RNA-seq library construction and sequencing
Total RNA of the plantlet GM15 was extracted using the Qiagen RNeasy
Plant Mini Kit (Qiagen, Valencia, CA, USA). RNA quality was evaluated by
agarose gel electrophoresis and its quantity determined using a NanoDrop
spectrophotometer (Thermo Fisher Scientific, Waltham, MA, USA).

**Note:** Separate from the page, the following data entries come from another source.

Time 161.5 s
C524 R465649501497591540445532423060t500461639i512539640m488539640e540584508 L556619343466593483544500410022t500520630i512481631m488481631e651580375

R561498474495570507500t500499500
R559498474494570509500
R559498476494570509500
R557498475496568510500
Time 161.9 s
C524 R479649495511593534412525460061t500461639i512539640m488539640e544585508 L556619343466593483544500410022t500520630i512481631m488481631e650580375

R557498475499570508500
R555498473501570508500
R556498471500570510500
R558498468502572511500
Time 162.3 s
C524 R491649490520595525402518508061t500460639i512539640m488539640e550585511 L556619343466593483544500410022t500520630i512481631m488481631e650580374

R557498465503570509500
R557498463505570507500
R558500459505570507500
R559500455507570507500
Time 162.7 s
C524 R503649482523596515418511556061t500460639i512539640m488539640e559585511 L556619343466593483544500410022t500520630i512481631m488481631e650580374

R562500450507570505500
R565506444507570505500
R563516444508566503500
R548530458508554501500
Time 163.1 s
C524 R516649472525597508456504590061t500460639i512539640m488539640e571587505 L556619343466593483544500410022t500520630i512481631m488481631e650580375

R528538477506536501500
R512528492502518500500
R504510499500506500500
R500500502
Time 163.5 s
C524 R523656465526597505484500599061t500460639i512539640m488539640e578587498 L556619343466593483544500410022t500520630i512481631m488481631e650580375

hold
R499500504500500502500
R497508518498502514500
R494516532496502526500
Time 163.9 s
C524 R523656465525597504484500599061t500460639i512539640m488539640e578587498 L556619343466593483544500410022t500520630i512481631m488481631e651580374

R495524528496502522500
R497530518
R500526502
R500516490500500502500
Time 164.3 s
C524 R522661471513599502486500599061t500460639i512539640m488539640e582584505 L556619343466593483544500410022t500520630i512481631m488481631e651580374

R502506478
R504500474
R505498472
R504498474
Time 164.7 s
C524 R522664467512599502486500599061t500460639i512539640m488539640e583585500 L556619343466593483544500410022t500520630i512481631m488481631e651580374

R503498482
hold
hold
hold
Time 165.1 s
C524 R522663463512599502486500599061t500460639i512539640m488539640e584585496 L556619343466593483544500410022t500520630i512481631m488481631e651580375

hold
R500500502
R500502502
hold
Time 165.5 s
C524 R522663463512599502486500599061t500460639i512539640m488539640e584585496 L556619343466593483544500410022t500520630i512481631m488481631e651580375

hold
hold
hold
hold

To
assist prediction and annotation of genes, the RNA-seq library was
constructed and sequenced on the Illumina HiSeq X Ten platform following
the protocol of manufacturer (New England Biolabs Ipswich, MA, USA) (The
detailed description in File S1).
Genome assembly and estimation of genome size
A total of 6.24 M PacBio post-filtered reads were generated, producing a
total of ~54 Gb (~ 70× coverage) of
single-molecule sequencing data. De novo assembly was conducted
using an overlap-layout-consensus method in CANU
(Koren et al., 2017). Subsequently, the
primary draft assembly was polished using Arrow
(https://github.com/PacificBiosciences/GenomicConsensus) to improve
accuracies. Using the Genome Characteristic Estimation (GCE) program
(B. Liu et al., 2013), the genome sizes
of GM15 and LM50 were estimated by 17-mer analysis based on PCR-free
Illumina short reads. The detailed description in File S1.